Jak informuje BBC, 7 kwietnia arystokrata został zatrzymany przez policję po tym, jak swoim BMW przejechał na czerwonym świetle jedną z ulic Londynu. Funkcjonariusze podjechali do jego samochodu i dostrzegli, że nie tylko zignorował sygnalizację świetlną, ale także w trakcie jazdy korzysta z telefonu komórkowego.
Zatrzymany Fitzalan-Howard tłumaczył się, że nie zauważył czerwonego światła, bo pochłonięty był rozmową z żoną.
Szybko okazało się, że książę Norfolk miał już na swoim koncie punkty karne z powodu wcześniejszych wykroczeń związanych z przekroczeniem prędkości. Dodanie kolejnych punktów sprawiło, że przekroczył ich limit. To może doprowadzić do utraty prawa jazdy na pół roku.

Fitzalan-Howard próbował uniknąć tej kary na drodze sądowej.
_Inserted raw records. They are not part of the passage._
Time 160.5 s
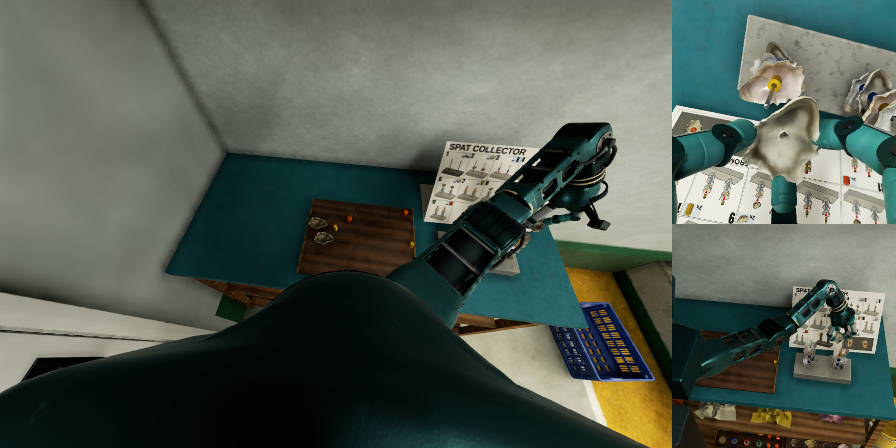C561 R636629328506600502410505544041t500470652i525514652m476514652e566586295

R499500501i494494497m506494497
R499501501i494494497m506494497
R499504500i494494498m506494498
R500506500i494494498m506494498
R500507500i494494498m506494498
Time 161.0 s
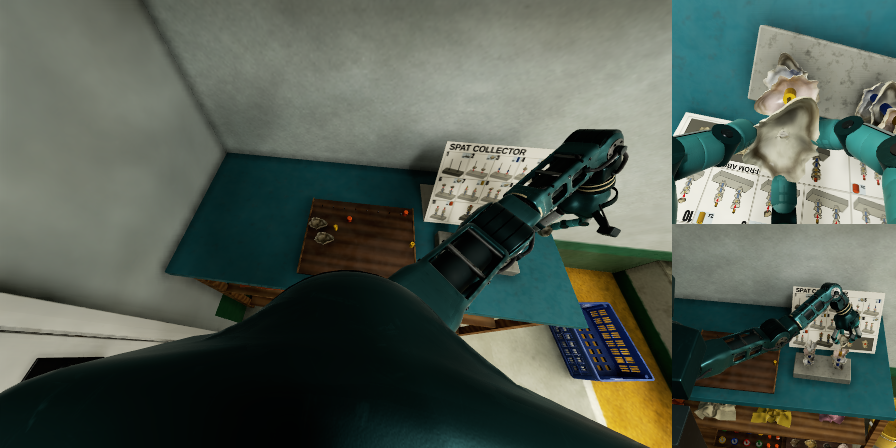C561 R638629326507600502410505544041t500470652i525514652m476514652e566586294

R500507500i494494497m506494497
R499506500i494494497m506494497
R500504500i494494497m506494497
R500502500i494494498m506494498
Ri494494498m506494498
Jego adwokatka argumentowała, że jeśli jej klient nie będzie mógł prowadzić pojazdów, to bardzo utrudni mu to wypełnienie zadania, przed którym stoi jako lord marszałek, a jest nim zorganizowanie koronacji króla Karola III w przyszłym roku.
Sąd nie dał się jednak ubłagać. Uznał, że 65-latek ma wystarczające środki finansowe, by zatrudnić kierowców, którzy będą go wozić. Arystokrata otrzymał półroczny zakaz prowadzenia pojazdów, musi zapłacić grzywnę w wysokości 800 funtów i ponieść koszty sądowe oszacowane na 400 funtów.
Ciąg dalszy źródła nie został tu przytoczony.